In her opening statement, ranking Democrat on the committee Sen. Dianne Feinstein (D-Calif.) wasted no time in jumping right into that issue, seeking to hold Barr accountable to the rule of law in his possible eventual overview of the Mueller investigation.
‘Now more than ever, we need someone who will uphold the rule of law, defend the independence of the Justice Department and truly understand their job is to serve as the people’s lawyer, not the president’s lawyer… The Attorney General must be committed to resist political pressure and to protect this [Mueller] investigation.’
Watch the hearing below.
She praised the nominee for having insisted Mueller’s investigation should be allowed to run its full course, but Feinstein noted that Barr has previously dismissed the obstruction of justice inquiry against the president as “fatally misconceived,” giving Democrats cause for concern. Barr has concurrently asserted that the president’s “law enforcement powers extend to all matters, including those in which he has a personal stake.” Although Mueller’s team has explicitly confirmed close to zero aspects of their inquiry, there have been reports that they’ve included the question of whether the president is criminally liable for obstruction of justice.

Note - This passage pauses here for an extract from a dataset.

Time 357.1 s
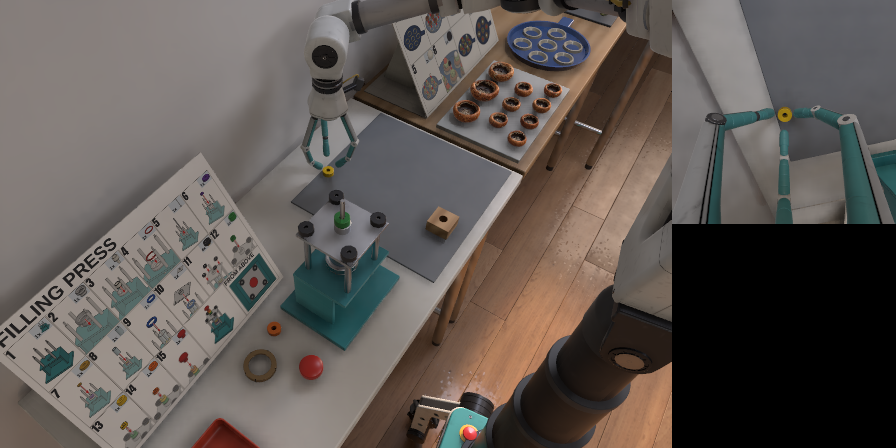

Barr’s view proves increasingly relevant as the facts continue to come out surrounding Trump’s behavior while in office. His abrupt firing of FBI Director James Comey sparked such concern that top FBI officials opened a counterintelligence investigation into him meant to determine whether or not and to what extent Trump had been working as an agent of Russia while in office.
Not exactly tilting matters in Trump’s favor, in the days following that investigation coming to light, it also emerged that Trump had gone to extraordinary lengths to conceal the details of his multiple private meetings with Russian President Vladimir Putin. He went so far as to seize his interpreter’s notes at one point.
What did they talk about, and should it be cause for national security concern?
That’s among many questions swirling around the president’s team’s relationship to Russia that Mueller’s team has endeavored at least in part to answer.
In his own opening statement, while leaving some room for a personally divergent interpretation of the laws surrounding obstruction of justice, Barr sought to allay fears that he’d be a puppet of Trump, insisting:
‘Nothing could be more destructive of our system of government, of the rule of law, or of the Department of Justice as an institution than any toleration of political interference with the enforcement of the law… In the current environment, the American people have to know that there are places in the government where the rule of law, not politics, holds sway.’
Barr still has to make it out of the committee and onto the full Senate floor, although Republicans ultimately remain the majority.